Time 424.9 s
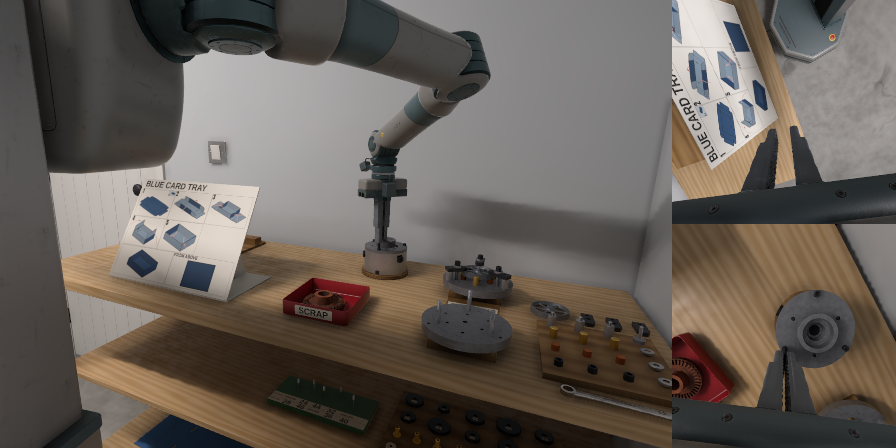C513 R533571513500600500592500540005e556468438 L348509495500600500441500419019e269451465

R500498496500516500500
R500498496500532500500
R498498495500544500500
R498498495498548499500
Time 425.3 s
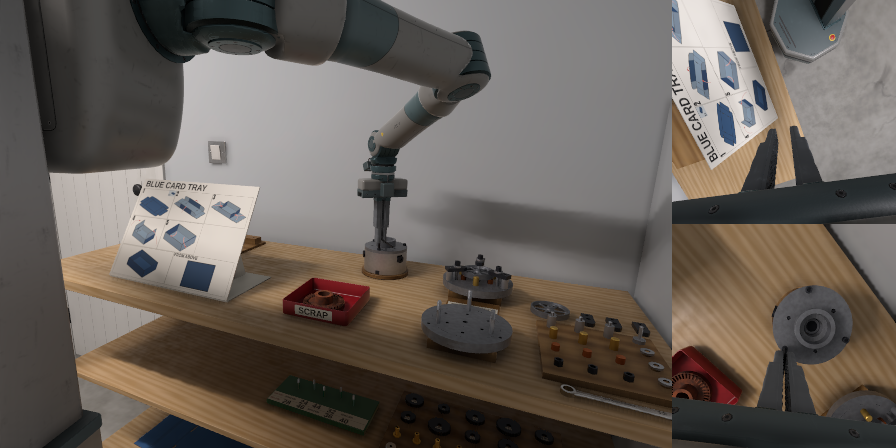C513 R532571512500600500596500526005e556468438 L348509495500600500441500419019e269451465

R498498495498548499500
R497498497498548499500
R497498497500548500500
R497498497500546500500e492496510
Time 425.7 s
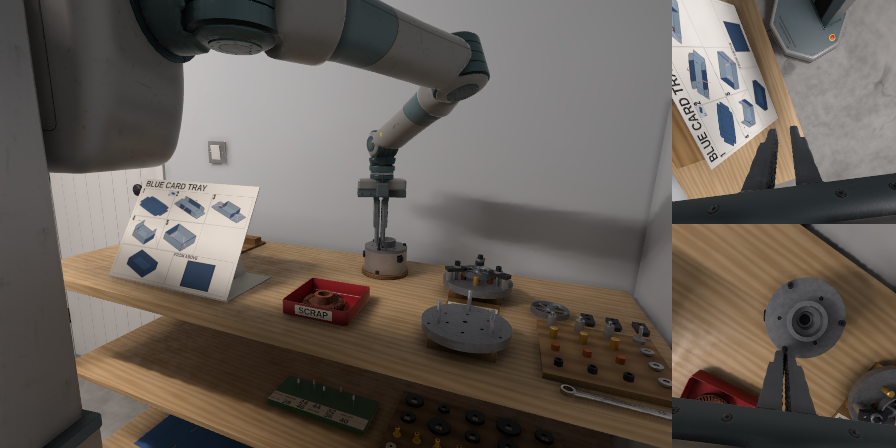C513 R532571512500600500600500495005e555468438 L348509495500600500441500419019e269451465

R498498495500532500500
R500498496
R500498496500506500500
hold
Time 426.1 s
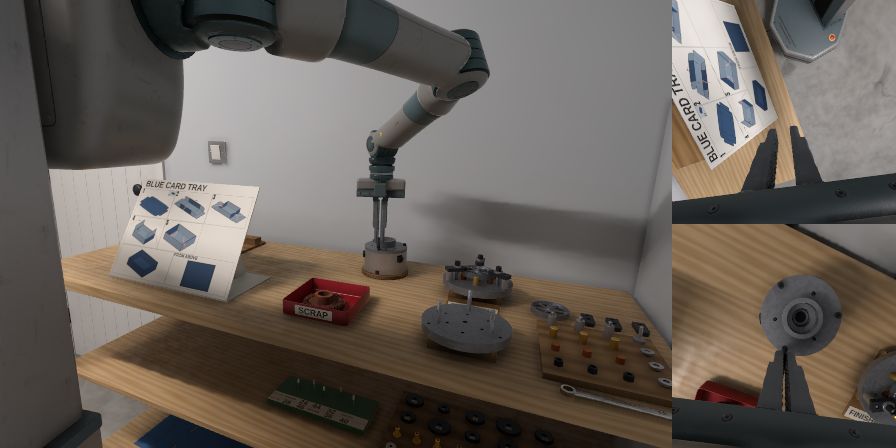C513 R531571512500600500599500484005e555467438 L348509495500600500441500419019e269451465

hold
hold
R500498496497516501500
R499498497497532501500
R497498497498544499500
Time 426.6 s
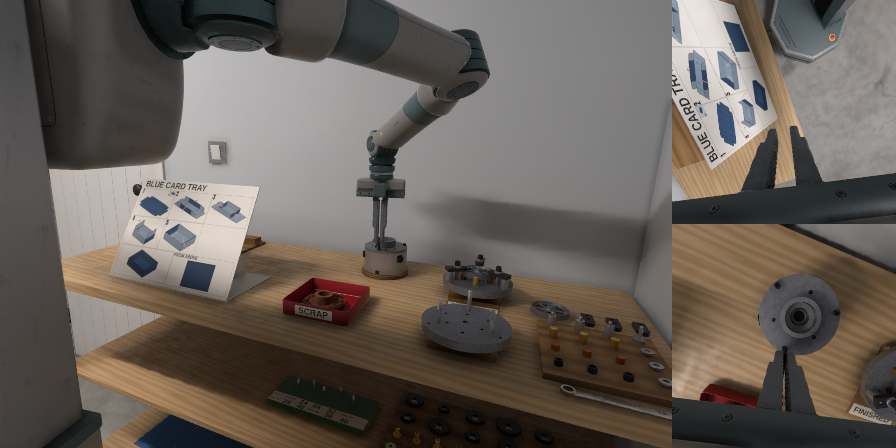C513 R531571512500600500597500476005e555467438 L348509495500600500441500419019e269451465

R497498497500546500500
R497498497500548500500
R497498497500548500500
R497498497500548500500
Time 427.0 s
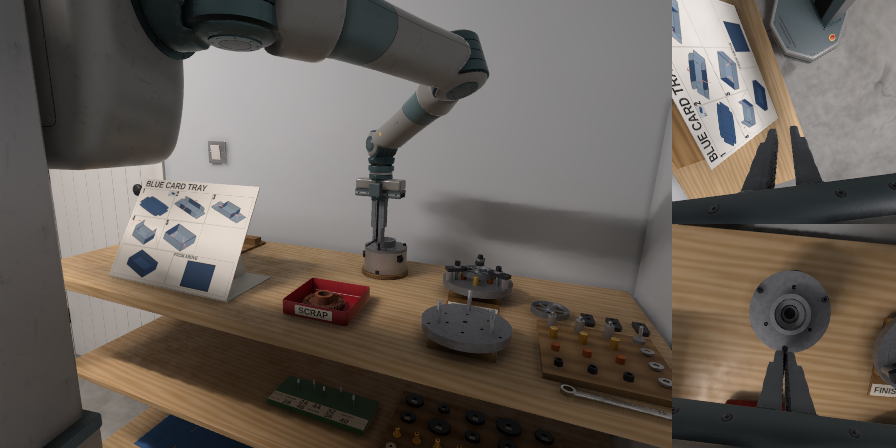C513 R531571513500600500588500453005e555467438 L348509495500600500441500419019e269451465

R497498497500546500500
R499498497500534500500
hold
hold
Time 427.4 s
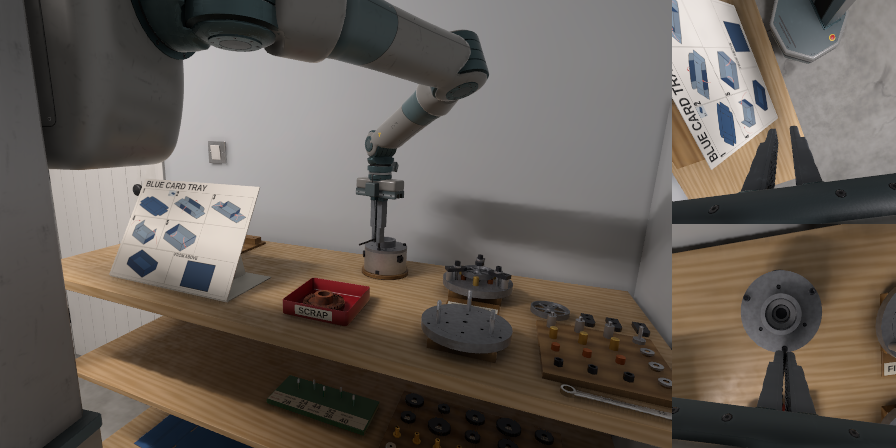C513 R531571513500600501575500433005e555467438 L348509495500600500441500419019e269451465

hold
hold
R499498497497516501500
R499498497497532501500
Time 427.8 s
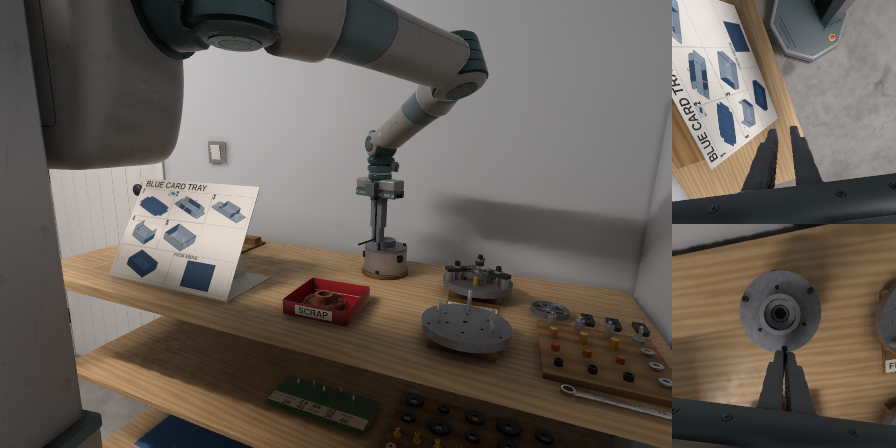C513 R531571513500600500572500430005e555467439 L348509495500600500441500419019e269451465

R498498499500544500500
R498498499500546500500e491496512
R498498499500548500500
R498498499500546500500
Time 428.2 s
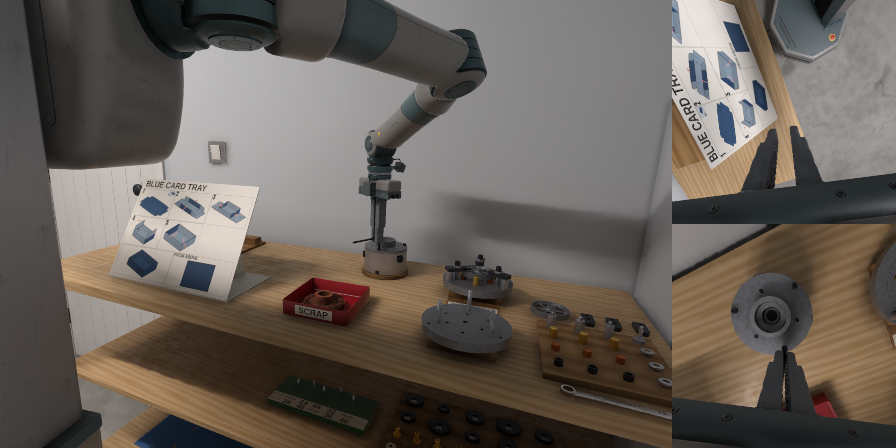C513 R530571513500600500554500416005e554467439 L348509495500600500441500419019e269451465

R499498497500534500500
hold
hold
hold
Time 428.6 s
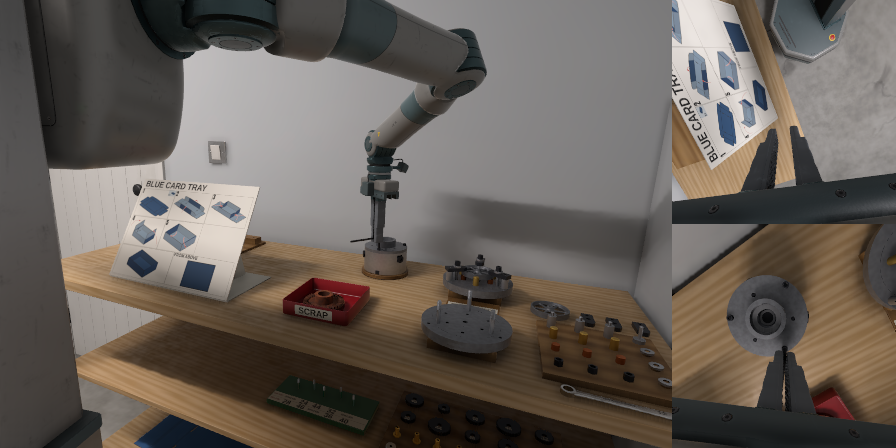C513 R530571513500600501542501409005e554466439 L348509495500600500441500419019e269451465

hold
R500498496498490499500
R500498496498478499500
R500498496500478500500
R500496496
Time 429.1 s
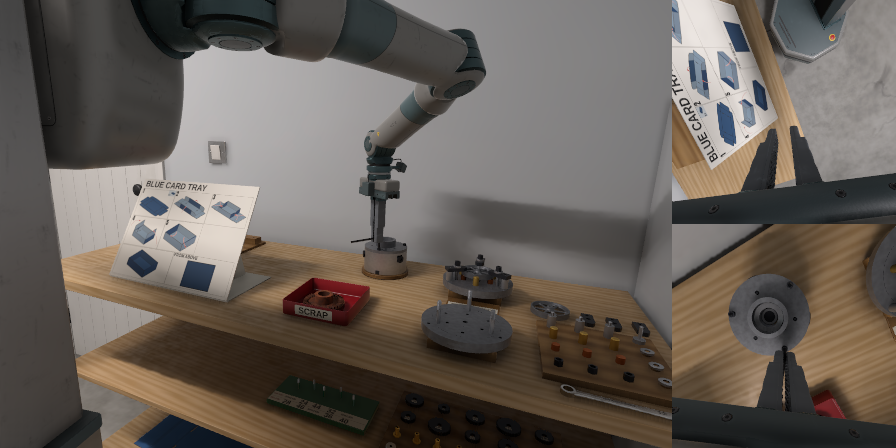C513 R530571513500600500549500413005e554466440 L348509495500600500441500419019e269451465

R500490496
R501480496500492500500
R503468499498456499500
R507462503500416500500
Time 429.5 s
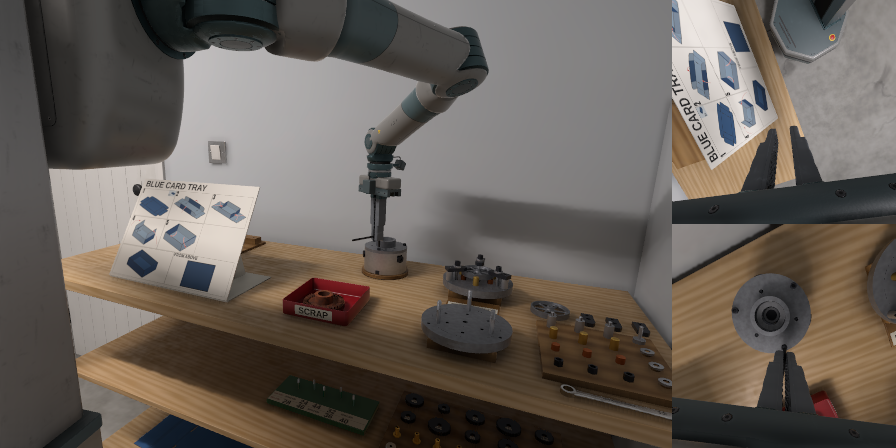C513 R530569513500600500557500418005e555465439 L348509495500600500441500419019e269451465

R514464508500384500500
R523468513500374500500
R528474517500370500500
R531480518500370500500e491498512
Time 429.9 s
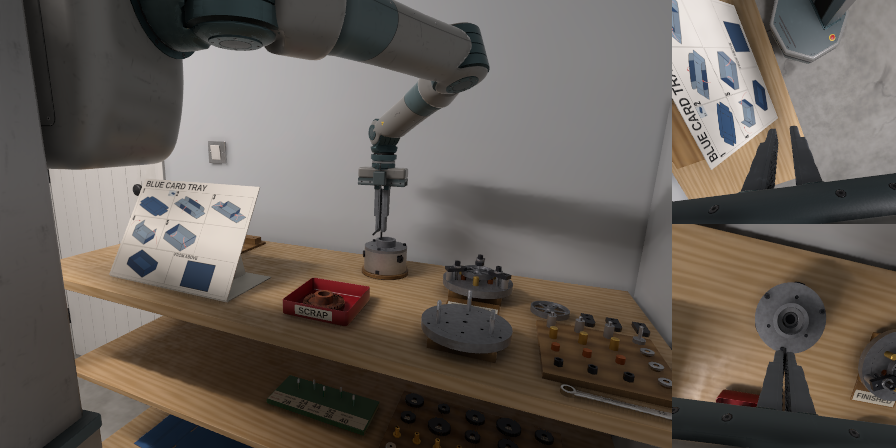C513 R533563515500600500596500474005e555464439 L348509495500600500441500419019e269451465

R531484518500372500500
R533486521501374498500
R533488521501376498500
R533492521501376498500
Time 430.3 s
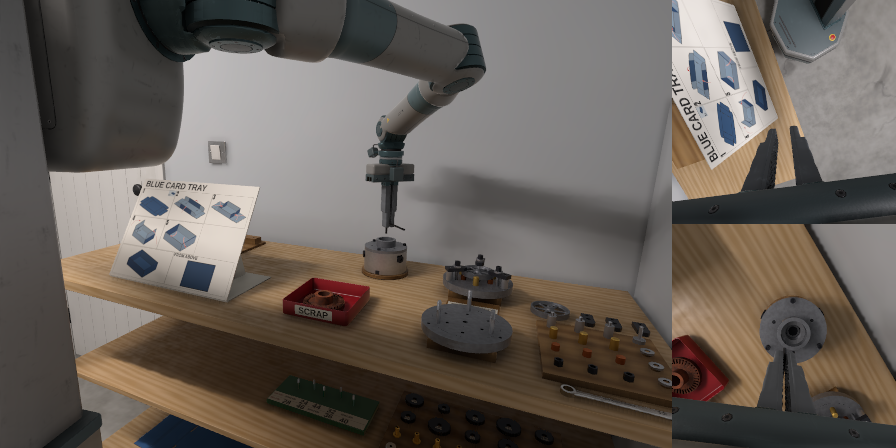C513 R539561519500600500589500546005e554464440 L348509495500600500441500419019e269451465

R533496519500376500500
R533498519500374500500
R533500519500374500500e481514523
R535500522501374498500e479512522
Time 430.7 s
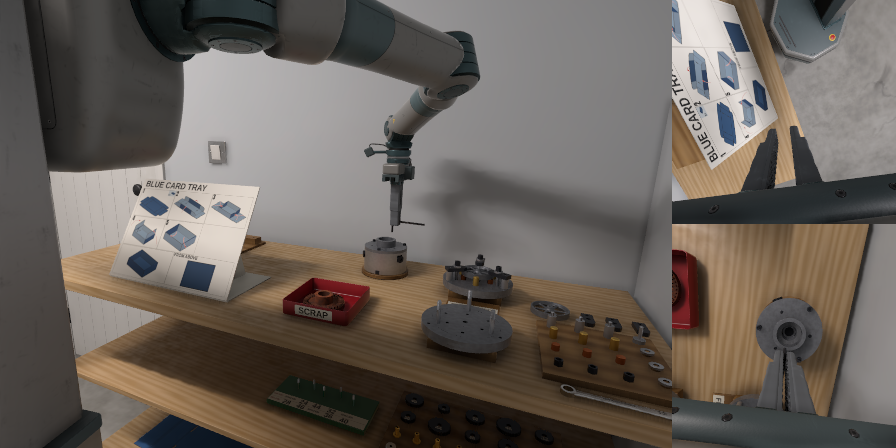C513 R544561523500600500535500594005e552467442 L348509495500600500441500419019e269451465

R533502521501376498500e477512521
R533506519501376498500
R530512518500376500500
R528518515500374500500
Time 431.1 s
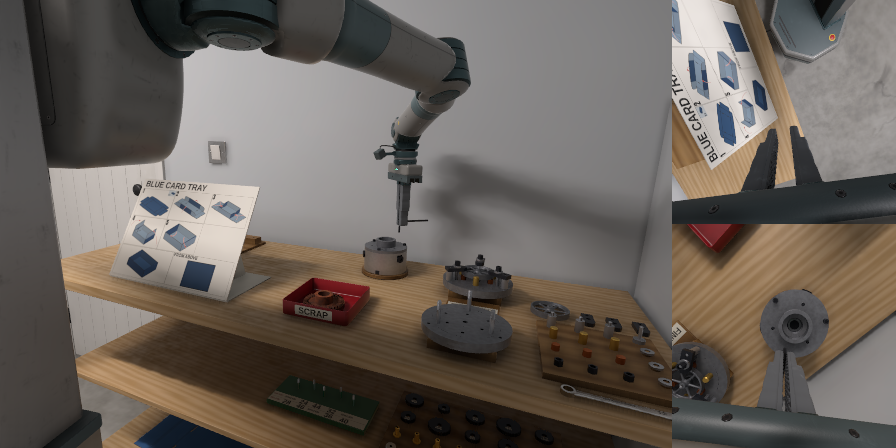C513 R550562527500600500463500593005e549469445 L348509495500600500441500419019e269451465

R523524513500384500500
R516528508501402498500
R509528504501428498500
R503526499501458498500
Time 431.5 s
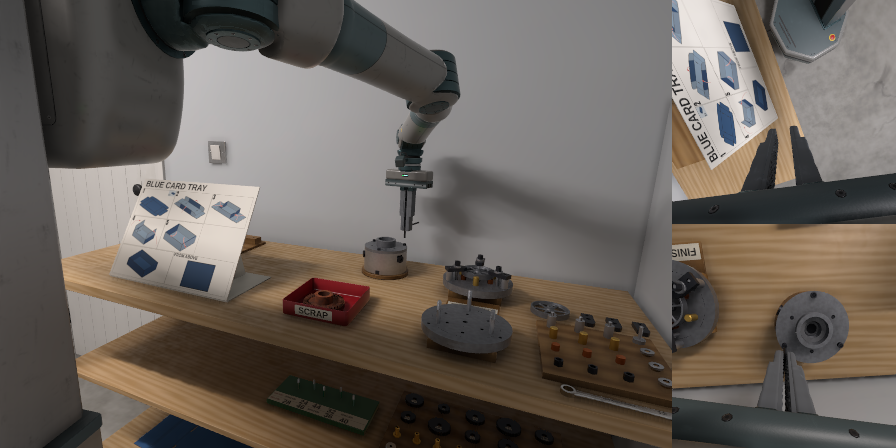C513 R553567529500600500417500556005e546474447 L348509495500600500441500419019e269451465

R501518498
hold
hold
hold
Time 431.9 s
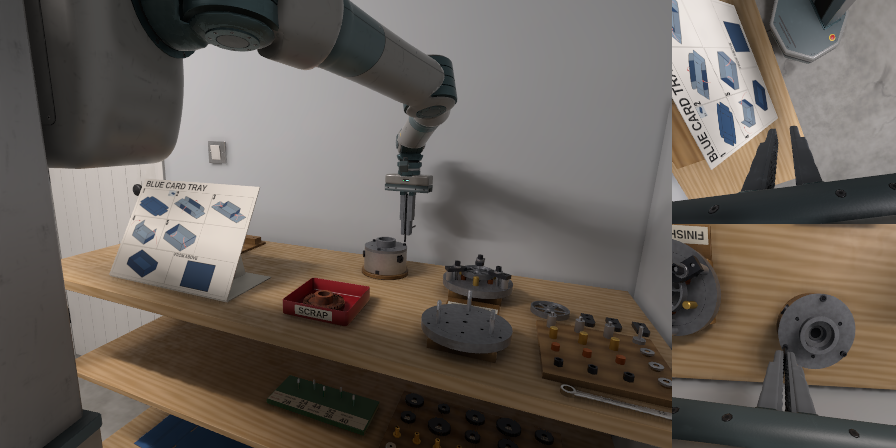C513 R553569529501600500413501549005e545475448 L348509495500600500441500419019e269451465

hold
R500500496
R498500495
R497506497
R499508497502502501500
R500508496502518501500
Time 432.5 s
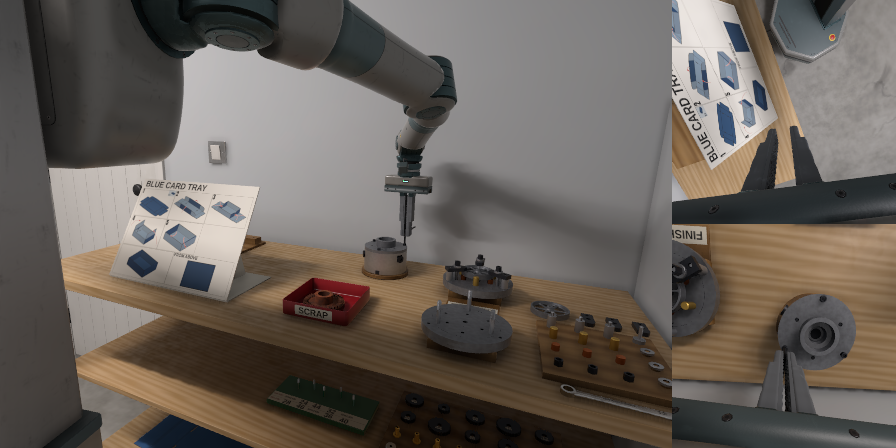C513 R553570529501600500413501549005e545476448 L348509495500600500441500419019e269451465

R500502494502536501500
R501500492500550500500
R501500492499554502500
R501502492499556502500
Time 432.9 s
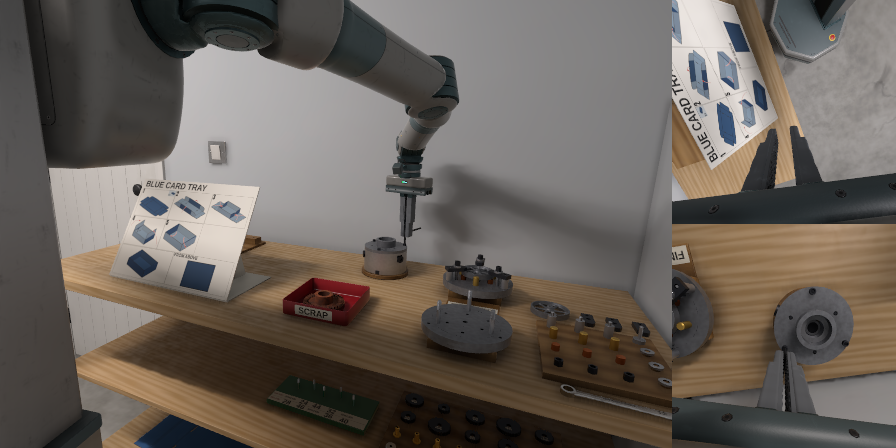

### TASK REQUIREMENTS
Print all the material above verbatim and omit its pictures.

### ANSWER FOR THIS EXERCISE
Time 424.9 s
C513 R533571513500600500592500540005e556468438 L348509495500600500441500419019e269451465

R500498496500516500500
R500498496500532500500
R498498495500544500500
R498498495498548499500
Time 425.3 s
C513 R532571512500600500596500526005e556468438 L348509495500600500441500419019e269451465

R498498495498548499500
R497498497498548499500
R497498497500548500500
R497498497500546500500e492496510
Time 425.7 s
C513 R532571512500600500600500495005e555468438 L348509495500600500441500419019e269451465

R498498495500532500500
R500498496
R500498496500506500500
hold
Time 426.1 s
C513 R531571512500600500599500484005e555467438 L348509495500600500441500419019e269451465

hold
hold
R500498496497516501500
R499498497497532501500
R497498497498544499500
Time 426.6 s
C513 R531571512500600500597500476005e555467438 L348509495500600500441500419019e269451465

R497498497500546500500
R497498497500548500500
R497498497500548500500
R497498497500548500500
Time 427.0 s
C513 R531571513500600500588500453005e555467438 L348509495500600500441500419019e269451465

R497498497500546500500
R499498497500534500500
hold
hold
Time 427.4 s
C513 R531571513500600501575500433005e555467438 L348509495500600500441500419019e269451465

hold
hold
R499498497497516501500
R499498497497532501500
Time 427.8 s
C513 R531571513500600500572500430005e555467439 L348509495500600500441500419019e269451465

R498498499500544500500
R498498499500546500500e491496512
R498498499500548500500
R498498499500546500500
Time 428.2 s
C513 R530571513500600500554500416005e554467439 L348509495500600500441500419019e269451465

R499498497500534500500
hold
hold
hold
Time 428.6 s
C513 R530571513500600501542501409005e554466439 L348509495500600500441500419019e269451465

hold
R500498496498490499500
R500498496498478499500
R500498496500478500500
R500496496
Time 429.1 s
C513 R530571513500600500549500413005e554466440 L348509495500600500441500419019e269451465

R500490496
R501480496500492500500
R503468499498456499500
R507462503500416500500
Time 429.5 s
C513 R530569513500600500557500418005e555465439 L348509495500600500441500419019e269451465

R514464508500384500500
R523468513500374500500
R528474517500370500500
R531480518500370500500e491498512
Time 429.9 s
C513 R533563515500600500596500474005e555464439 L348509495500600500441500419019e269451465

R531484518500372500500
R533486521501374498500
R533488521501376498500
R533492521501376498500
Time 430.3 s
C513 R539561519500600500589500546005e554464440 L348509495500600500441500419019e269451465

R533496519500376500500
R533498519500374500500
R533500519500374500500e481514523
R535500522501374498500e479512522
Time 430.7 s
C513 R544561523500600500535500594005e552467442 L348509495500600500441500419019e269451465

R533502521501376498500e477512521
R533506519501376498500
R530512518500376500500
R528518515500374500500
Time 431.1 s
C513 R550562527500600500463500593005e549469445 L348509495500600500441500419019e269451465

R523524513500384500500
R516528508501402498500
R509528504501428498500
R503526499501458498500
Time 431.5 s
C513 R553567529500600500417500556005e546474447 L348509495500600500441500419019e269451465

R501518498
hold
hold
hold
Time 431.9 s
C513 R553569529501600500413501549005e545475448 L348509495500600500441500419019e269451465

hold
R500500496
R498500495
R497506497
R499508497502502501500
R500508496502518501500
Time 432.5 s
C513 R553570529501600500413501549005e545476448 L348509495500600500441500419019e269451465

R500502494502536501500
R501500492500550500500
R501500492499554502500
R501502492499556502500
Time 432.9 s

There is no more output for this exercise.